MAESTRO-NASH Trial Data on Fibrosis and Steatosis Endpoints
The MAESTRO-NASH phase 3 trial (N=966) randomized adults with biopsy-confirmed MASH and fibrosis stage F1B through F3 to resmetirom 80 mg, 100 mg, or placebo for 52 weeks 1. The co-primary endpoints were MASH resolution without worsening of fibrosis and fibrosis improvement by at least one stage without worsening of NASH Activity Score.
Results were clear. At week 52, MASH resolution occurred in 25.9% of the 80 mg group and 29.9% of the 100 mg group, compared with 9.7% on placebo (P<0.001 for both comparisons) 1. Fibrosis improvement of at least one stage occurred in 24.2% (80 mg) and 25.9% (100 mg) versus 14.2% on placebo (P<0.01 for 80 mg; P<0.001 for 100 mg) 1.
MRI-derived proton density fat fraction (MRI-PDFF), the imaging gold standard for hepatic fat, decreased by a relative 32.9% with 80 mg and by a relative 42.5% with 100 mg at 52 weeks. The absolute reduction at 100 mg was approximately 5.0 percentage points versus 0.1 percentage points for placebo 1. These MRI-PDFF shifts translate predictably to CAP reductions on VCTE, since both modalities measure hepatic triglyceride content through different physics.

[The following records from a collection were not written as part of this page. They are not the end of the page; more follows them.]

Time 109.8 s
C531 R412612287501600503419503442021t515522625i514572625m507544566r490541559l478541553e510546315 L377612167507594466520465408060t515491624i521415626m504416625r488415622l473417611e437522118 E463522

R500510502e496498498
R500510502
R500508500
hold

Dr. Stephen Harrison, the trial's principal investigator and medical director of Pinnacle Clinical Research, stated: "The magnitude of fat reduction we observed with resmetirom at 52 weeks is among the largest reported for any oral MASH therapy, and non-invasive markers tracked consistently with biopsy-confirmed histologic improvement" 1.
How to Interpret FibroScan Changes on Resmetirom
FibroScan produces two values that matter during resmetirom therapy. CAP (measured in dB/m) quantifies steatosis. LSM (measured in kPa) estimates fibrosis and inflammation. Both can shift on treatment, but they move on different timelines and for different biological reasons.

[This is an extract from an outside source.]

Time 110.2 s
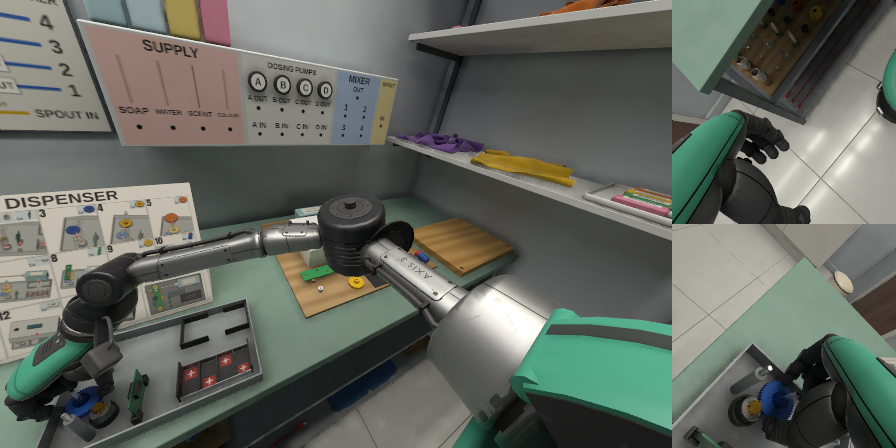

CAP changes appear first. Because resmetirom directly accelerates hepatic fat clearance through THR-beta-mediated beta-oxidation, CAP reductions may be detectable within 12 to 24 weeks of therapy initiation 2. A CAP drop of 30 dB/m or more generally corresponds to a meaningful reduction in steatosis grade. Patients starting with CAP values above 300 dB/m (S2-S3 steatosis) tend to show the largest absolute declines.
LSM changes develop more gradually. A drop in LSM during the first 6 months of therapy likely reflects reduced necroinflammation rather than true fibrosis regression. The American Association for the Study of Liver Diseases (AASLD) practice guidance on MASLD notes that "changes in liver stiffness by VCTE should be interpreted cautiously in the context of concurrent changes in body weight, aminotransferase levels, and metabolic parameters" 3. This caution applies directly to resmetirom monitoring: ALT levels drop on therapy (mean reduction of roughly 15 to 20 U/L at 100 mg), which itself lowers LSM independent of fibrotic change.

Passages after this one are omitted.